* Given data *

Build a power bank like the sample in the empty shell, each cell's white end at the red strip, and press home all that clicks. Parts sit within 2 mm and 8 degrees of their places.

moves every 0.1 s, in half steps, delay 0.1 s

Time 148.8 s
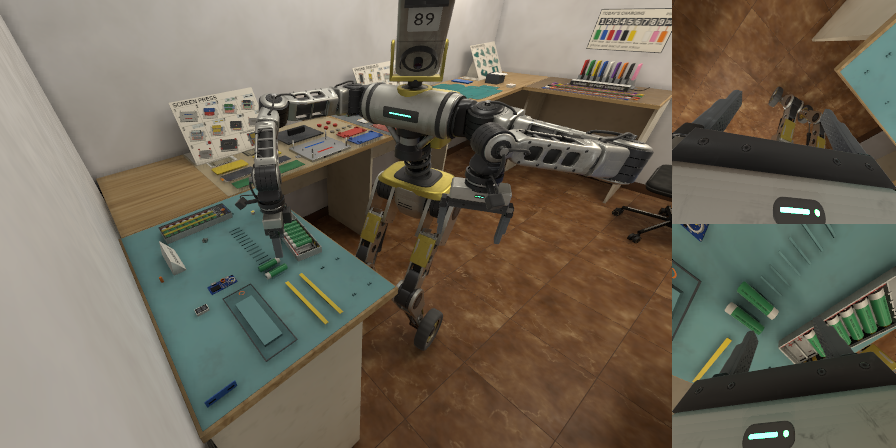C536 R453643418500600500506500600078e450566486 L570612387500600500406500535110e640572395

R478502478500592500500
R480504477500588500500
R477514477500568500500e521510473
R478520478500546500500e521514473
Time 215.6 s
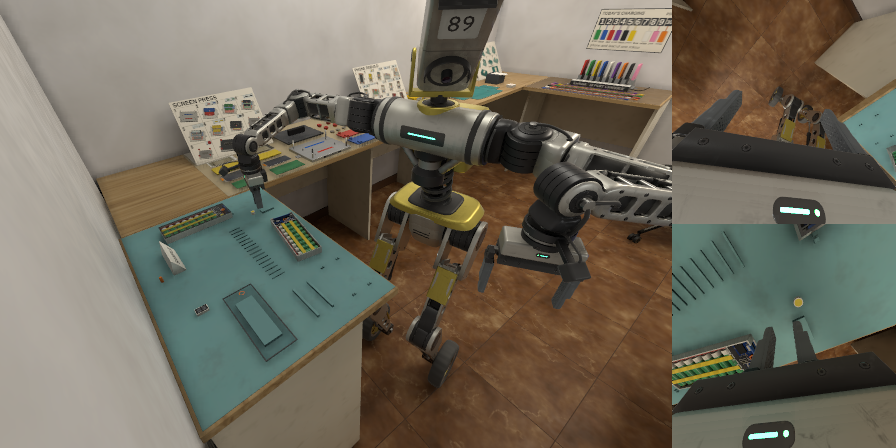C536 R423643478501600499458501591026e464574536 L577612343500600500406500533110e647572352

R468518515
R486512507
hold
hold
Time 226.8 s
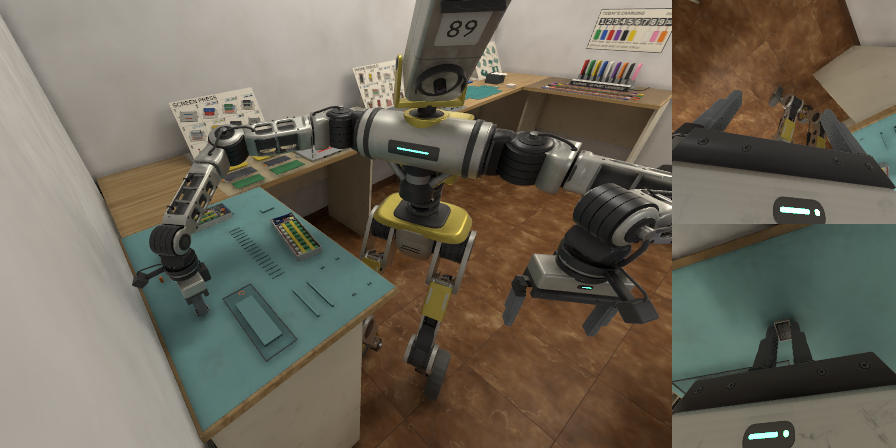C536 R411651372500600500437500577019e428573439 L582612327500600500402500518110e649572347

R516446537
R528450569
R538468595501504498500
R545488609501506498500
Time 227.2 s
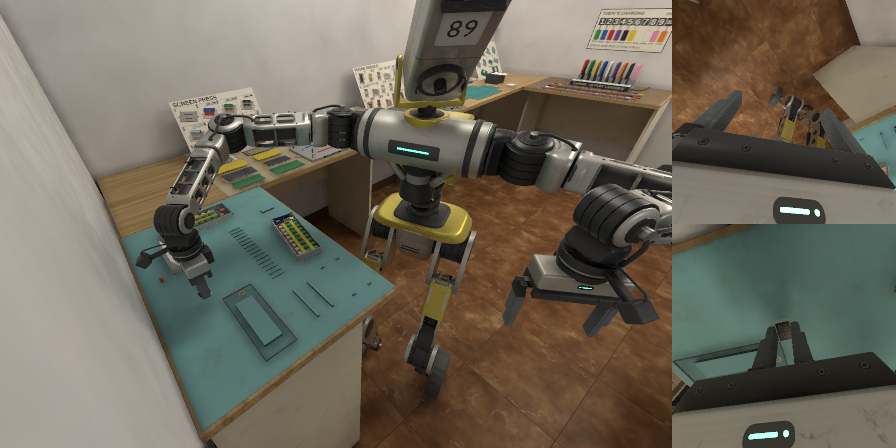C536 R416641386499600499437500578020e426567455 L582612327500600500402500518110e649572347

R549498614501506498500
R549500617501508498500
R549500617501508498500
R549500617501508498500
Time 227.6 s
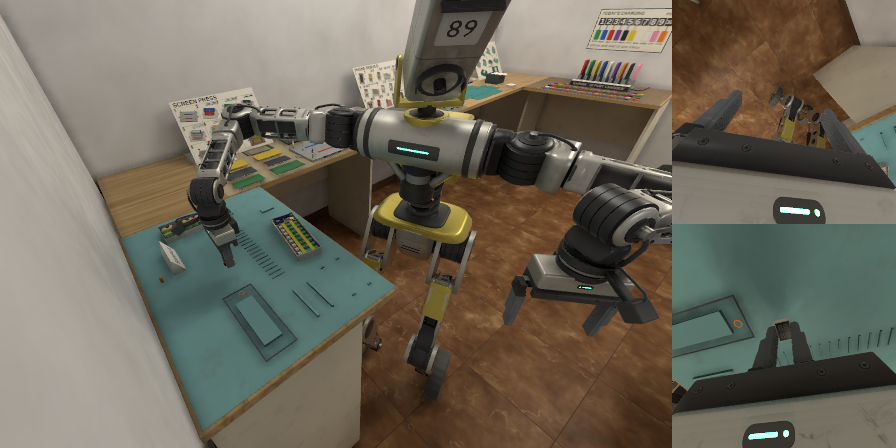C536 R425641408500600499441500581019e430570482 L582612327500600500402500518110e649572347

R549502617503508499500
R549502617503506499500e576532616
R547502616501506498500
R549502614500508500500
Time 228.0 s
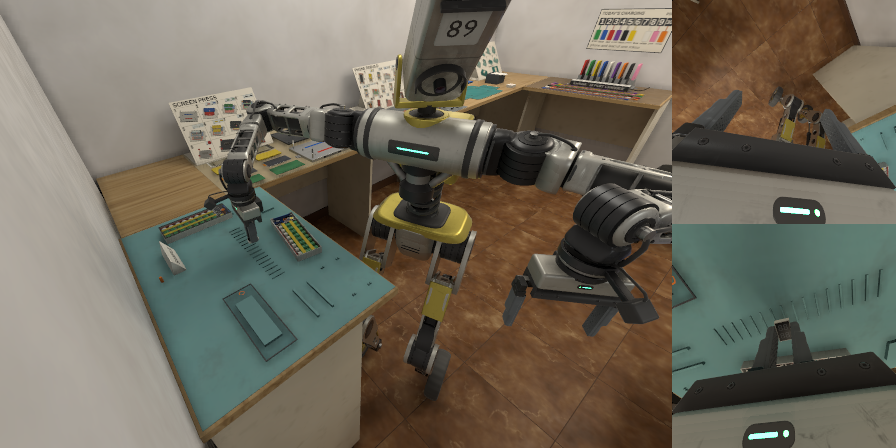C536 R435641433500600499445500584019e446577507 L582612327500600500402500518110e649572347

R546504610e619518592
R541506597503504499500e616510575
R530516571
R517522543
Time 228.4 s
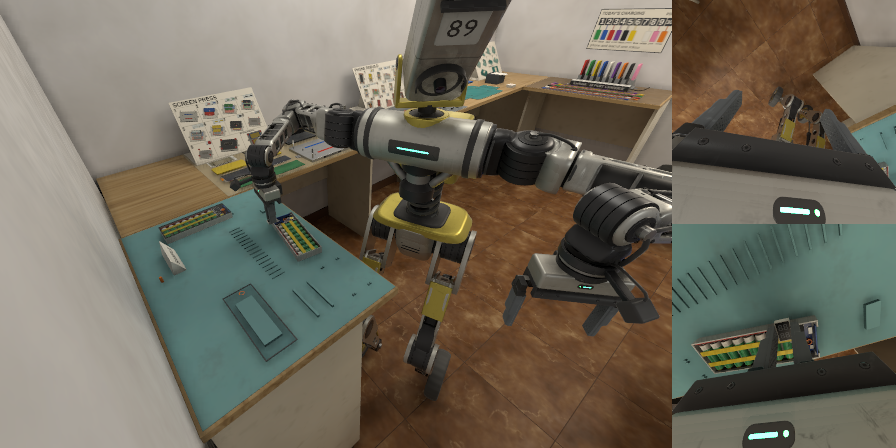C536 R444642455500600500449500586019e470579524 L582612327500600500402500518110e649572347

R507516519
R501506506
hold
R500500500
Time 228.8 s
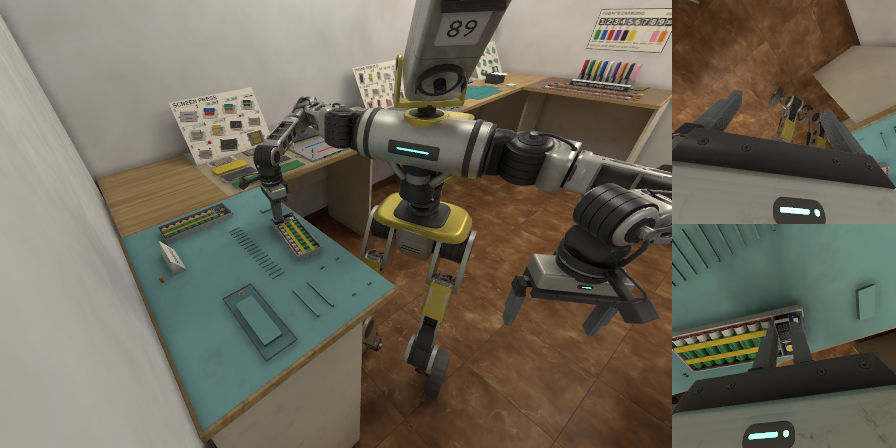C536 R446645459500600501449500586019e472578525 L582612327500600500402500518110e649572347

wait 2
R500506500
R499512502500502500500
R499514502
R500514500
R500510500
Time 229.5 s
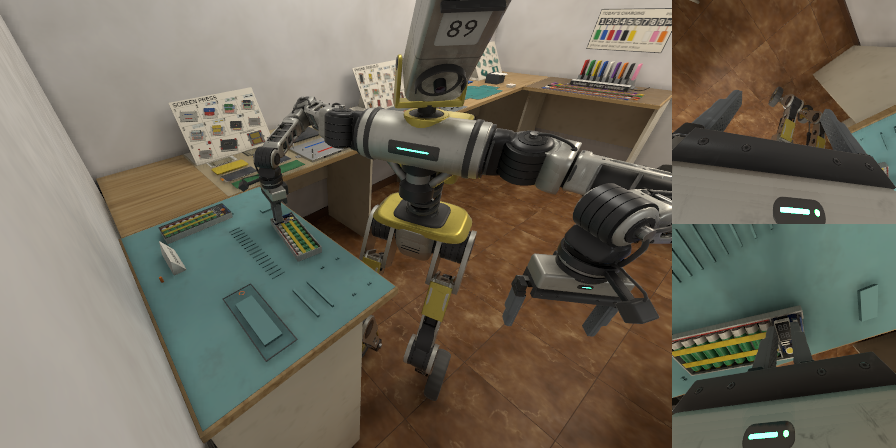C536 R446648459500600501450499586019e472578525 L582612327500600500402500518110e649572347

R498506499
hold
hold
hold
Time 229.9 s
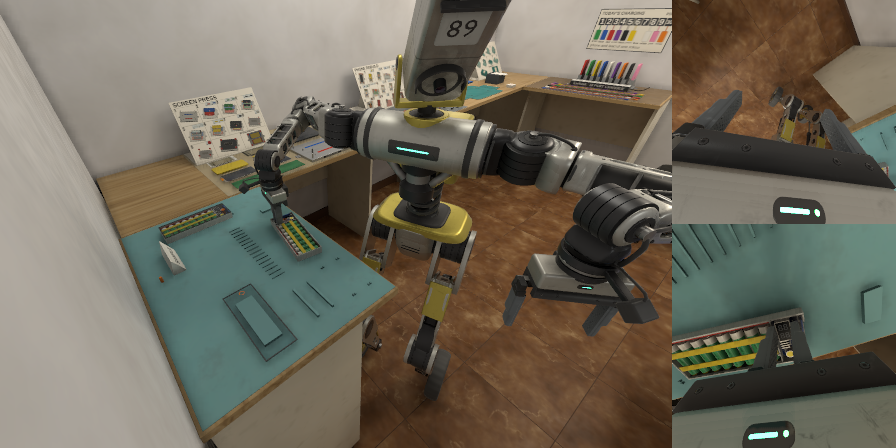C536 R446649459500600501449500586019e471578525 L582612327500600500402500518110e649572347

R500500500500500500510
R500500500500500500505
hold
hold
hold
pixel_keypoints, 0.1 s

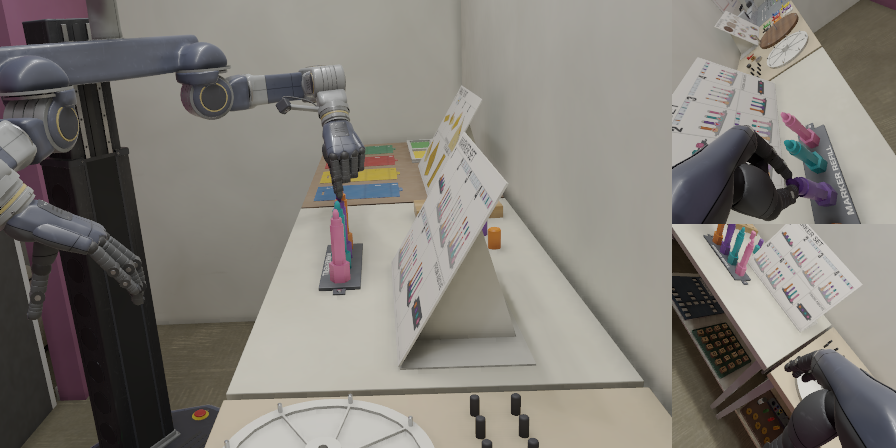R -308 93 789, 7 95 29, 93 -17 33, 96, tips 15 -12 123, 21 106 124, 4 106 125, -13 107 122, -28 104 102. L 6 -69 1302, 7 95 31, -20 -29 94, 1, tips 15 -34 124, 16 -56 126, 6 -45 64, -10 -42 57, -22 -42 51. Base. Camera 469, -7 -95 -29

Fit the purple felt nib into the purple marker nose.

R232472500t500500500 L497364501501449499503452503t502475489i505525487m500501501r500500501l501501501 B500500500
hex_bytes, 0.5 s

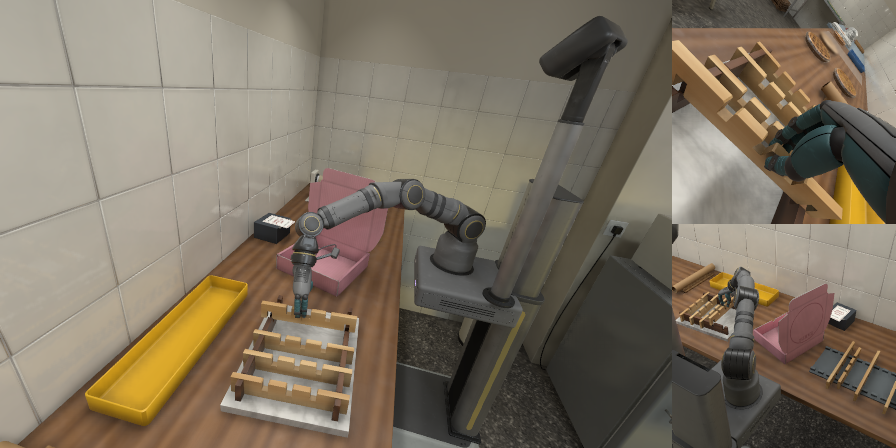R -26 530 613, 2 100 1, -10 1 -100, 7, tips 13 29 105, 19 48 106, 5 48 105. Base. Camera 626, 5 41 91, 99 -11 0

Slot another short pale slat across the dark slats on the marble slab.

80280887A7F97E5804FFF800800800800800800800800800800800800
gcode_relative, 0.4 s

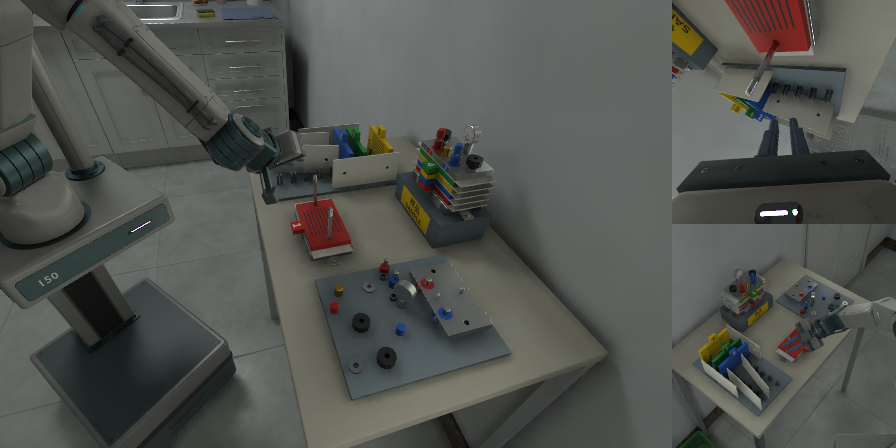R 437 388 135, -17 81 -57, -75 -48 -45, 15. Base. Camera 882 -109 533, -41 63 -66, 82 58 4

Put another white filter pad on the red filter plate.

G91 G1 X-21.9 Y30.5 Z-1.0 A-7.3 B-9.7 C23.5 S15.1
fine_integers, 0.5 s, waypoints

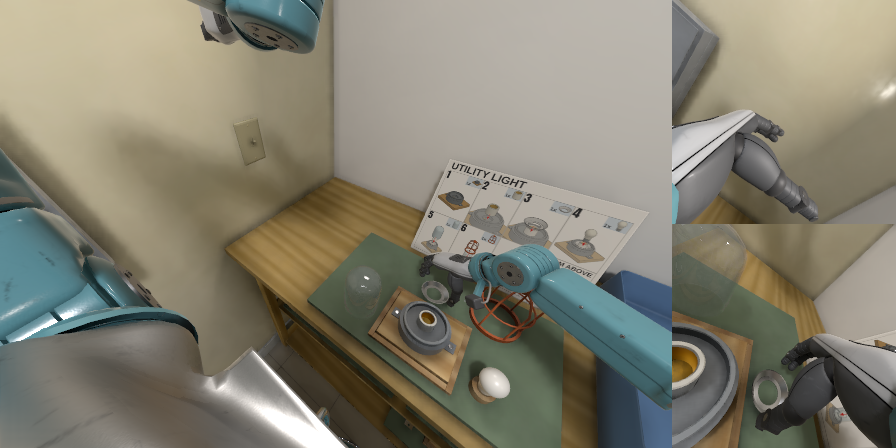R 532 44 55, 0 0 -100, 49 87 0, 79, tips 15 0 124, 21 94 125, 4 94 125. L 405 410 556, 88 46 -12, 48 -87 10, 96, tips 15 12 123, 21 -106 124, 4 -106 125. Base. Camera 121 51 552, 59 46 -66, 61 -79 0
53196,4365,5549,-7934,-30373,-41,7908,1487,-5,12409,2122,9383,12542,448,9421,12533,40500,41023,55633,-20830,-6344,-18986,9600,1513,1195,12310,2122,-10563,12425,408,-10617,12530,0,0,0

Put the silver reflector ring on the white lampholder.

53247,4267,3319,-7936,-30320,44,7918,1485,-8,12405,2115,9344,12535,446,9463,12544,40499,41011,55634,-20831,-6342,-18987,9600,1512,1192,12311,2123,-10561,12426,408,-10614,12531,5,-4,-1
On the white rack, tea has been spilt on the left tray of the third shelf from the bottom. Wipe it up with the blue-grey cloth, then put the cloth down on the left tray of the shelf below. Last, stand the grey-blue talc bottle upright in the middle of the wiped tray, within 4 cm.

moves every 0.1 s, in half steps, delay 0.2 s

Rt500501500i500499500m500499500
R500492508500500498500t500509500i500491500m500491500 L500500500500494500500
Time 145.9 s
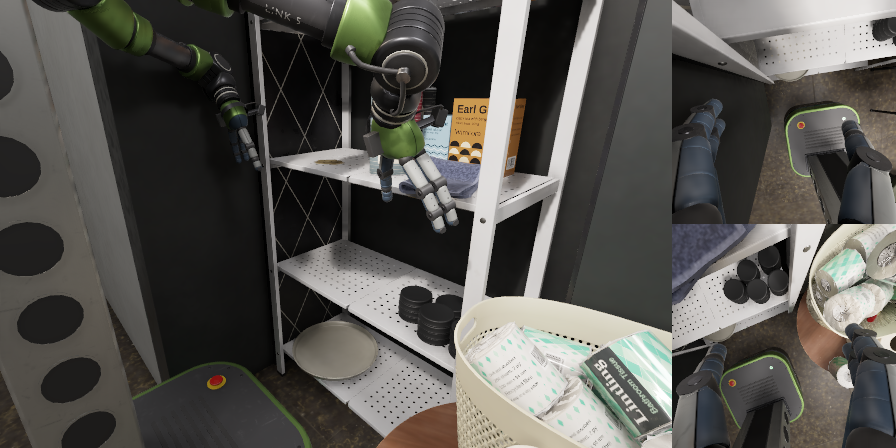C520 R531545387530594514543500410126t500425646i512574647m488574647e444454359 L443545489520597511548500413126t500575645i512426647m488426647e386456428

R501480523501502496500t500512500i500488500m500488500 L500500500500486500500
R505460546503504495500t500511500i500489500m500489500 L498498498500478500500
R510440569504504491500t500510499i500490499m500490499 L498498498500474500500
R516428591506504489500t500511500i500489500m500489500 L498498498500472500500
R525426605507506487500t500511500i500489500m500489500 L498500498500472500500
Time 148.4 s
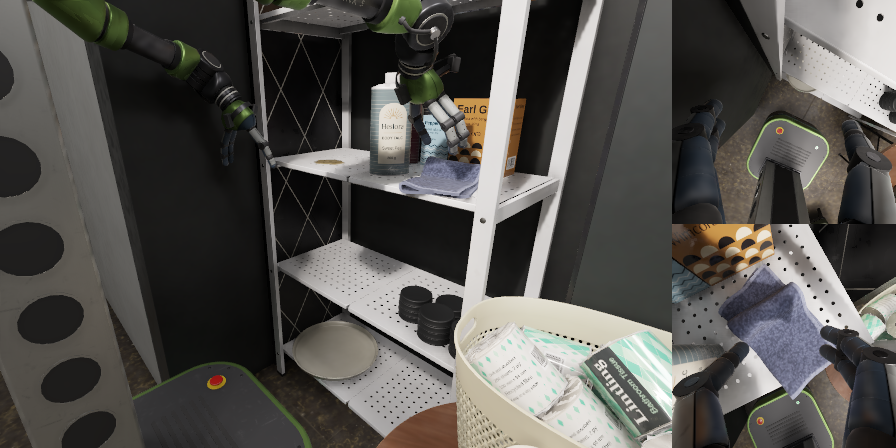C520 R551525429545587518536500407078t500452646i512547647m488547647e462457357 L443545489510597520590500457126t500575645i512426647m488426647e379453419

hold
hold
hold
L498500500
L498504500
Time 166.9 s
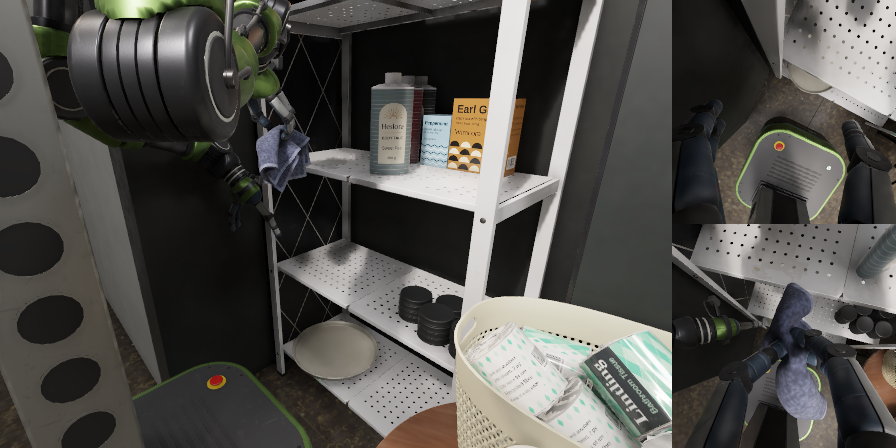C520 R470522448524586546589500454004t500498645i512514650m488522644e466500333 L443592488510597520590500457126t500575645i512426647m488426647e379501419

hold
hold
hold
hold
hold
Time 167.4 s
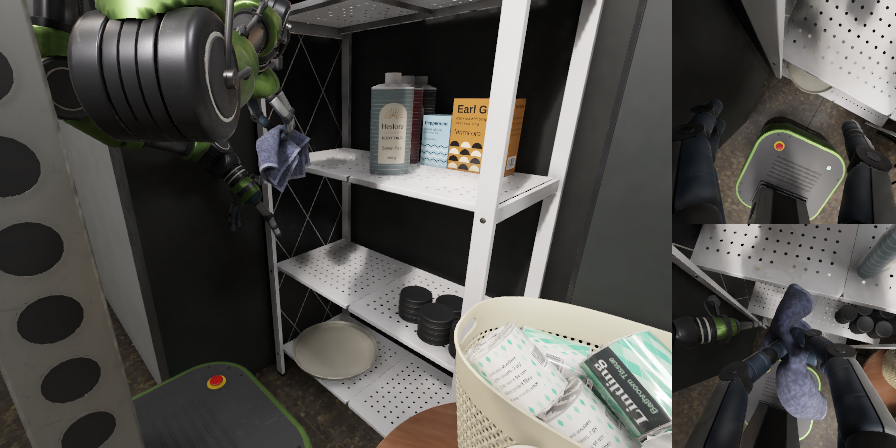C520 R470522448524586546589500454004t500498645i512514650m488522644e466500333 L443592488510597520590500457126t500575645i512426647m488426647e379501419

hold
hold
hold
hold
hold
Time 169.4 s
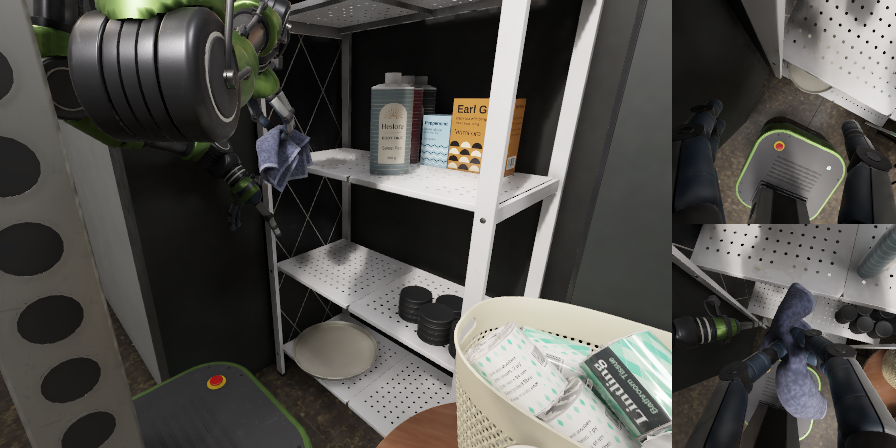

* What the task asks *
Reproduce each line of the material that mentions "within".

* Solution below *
Build a power bank like the sample in the empty shell, each cell's white end at the red strip, and press home all that clicks. Parts sit within 2 mm and 8 degrees of their places.
On the white rack, tea has been spilt on the left tray of the third shelf from the bottom. Wipe it up with the blue-grey cloth, then put the cloth down on the left tray of the shelf below. Last, stand the grey-blue talc bottle upright in the middle of the wiped tray, within 4 cm.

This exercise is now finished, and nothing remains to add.